Today was a good day, got a lot done. Monday is my weekly Clean My House day -- the one day a week I dust, mop, clean the tub (OK the tub cleaning rarely if ever actually happens. I hate cleaning the tub. So usually I just spray it with bleach) and that sort of thing. I felt very inclined to this week add to Clean My House day the task of cleaning my carpet ...
And so I did. The last time I did this was July 28. How do I know this? Because Luke was gone and it was our one month wedding anniversary ... and I cleaned the carpets to celebrate. Lame, I know.
Now they are clean and shiny once more. Yay.
In case you are keeping track of my major pregnancy related food infatuations, my most recent is peanut butter. Yes, by itself, and preferably by the spoonful. I went through great lengths to locate the most healthy peanut butter, since it's hardly a low calorie food.
Also, yesterday we had to go out for Mexican food because I had a dream I was eating a burrito. Oddly enough, I did not want a burrito on said food trip. I got some sort of Enchilada creation, in case you were curious.
Now that I've gone off about food you care nothing about (don't lie), I feel this is a good time to remind my faithful reading base that really, this blog is, at its most basic level, for no other purpose than to be a brain dump for me. You must therefore pardon any posts that come across as "stuck up," or "egotistical," or full of pronouncements one may consider rather implausible in practice. Really, all I'm doing is giving myself a bit of a pep talk in writing. After all, my mantra has always been "It hath been blogged, therefore it shall be."
Now, for the Moment of Monumentalness (that isn't a word. I'm aware, thanks).
This morning Luke did all he could to convince me that what I really do want, more than anything in the world, is to move back to D.C. while he's deployed.
And I said "no."
(That was the moment, in case you didn't catch it).
It's not that I don't want to move back to D.C. or that I don't LOVE D.C. and frequently wish I could still be there ... I do. But I know it is not the right thing to do, no matter how much I want it.

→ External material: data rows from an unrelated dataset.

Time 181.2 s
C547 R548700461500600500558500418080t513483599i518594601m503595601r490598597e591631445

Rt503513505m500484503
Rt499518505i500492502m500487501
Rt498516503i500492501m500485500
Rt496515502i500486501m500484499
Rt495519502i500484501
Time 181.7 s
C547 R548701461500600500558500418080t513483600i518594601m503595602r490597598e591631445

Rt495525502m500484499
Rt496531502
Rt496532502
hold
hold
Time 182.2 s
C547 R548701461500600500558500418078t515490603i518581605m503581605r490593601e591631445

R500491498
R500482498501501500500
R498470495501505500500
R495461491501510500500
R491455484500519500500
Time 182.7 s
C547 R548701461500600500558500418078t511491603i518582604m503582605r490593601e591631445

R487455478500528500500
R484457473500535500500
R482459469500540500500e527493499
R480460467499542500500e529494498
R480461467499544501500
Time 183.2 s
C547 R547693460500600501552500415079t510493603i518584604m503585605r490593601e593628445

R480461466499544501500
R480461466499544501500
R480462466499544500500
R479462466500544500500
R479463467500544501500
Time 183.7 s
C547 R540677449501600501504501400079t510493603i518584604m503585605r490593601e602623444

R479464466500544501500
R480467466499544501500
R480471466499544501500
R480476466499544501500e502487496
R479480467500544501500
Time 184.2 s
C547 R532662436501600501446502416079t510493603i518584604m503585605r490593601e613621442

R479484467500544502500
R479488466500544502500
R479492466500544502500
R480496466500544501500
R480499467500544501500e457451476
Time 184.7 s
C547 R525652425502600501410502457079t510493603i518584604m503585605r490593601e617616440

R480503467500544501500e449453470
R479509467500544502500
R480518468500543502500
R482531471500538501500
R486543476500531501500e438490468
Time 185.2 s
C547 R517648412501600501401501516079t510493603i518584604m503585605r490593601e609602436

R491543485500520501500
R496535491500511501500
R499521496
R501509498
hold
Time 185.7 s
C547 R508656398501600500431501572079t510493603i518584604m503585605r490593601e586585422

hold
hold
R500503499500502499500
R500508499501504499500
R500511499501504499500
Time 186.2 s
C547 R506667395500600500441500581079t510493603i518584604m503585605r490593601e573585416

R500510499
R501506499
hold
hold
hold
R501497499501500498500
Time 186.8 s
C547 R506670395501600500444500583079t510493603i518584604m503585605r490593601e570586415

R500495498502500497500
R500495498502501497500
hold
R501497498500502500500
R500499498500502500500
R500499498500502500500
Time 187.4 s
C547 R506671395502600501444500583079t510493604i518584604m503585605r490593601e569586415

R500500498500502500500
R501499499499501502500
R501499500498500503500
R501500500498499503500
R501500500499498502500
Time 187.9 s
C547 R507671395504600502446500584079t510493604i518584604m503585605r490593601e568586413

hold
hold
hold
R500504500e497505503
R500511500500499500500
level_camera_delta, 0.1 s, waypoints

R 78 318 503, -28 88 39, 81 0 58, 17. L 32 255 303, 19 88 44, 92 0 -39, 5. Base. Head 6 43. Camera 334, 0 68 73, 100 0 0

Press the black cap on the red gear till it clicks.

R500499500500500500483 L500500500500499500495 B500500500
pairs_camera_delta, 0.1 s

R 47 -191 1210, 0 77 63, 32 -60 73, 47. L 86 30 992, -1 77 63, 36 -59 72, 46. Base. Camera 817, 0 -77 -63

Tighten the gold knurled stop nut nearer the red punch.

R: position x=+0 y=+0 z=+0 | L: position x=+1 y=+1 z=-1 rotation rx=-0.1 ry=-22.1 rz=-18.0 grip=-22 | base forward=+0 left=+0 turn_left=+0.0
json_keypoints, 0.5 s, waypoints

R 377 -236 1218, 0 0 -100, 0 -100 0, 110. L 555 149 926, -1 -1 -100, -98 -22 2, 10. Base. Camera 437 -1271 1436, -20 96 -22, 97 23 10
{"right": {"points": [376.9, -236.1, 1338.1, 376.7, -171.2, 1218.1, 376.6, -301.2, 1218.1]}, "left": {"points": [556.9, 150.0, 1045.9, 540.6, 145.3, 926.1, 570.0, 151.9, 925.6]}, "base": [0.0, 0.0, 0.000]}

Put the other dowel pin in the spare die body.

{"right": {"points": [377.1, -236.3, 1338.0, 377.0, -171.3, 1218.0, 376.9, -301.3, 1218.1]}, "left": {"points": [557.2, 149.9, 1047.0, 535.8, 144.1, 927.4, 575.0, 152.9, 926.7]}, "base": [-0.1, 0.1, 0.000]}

Sure, you may say "well it's not practical," or "it wouldn't be the same with a baby." And I am aware of all of those things. My plan would not be to do what I was doing, but rather to work at a non profit or do one of those things D.C. people always wish they could do full time if money wasn't a factor.
So it really isn't about practicality or feasibility. It's about what I am supposed to be doing with myself, baby notwithstanding.
And I know, without a doubt, that I belong here for now. I am finally starting to figure out exactly what I'm supposed to be doing with myself (yes, it took me a year. Be quiet). I have at long last figured out where I might belong regarding ministry within our church. I'm finally meeting people and figuring out how I can help them.
And that is a good feeling.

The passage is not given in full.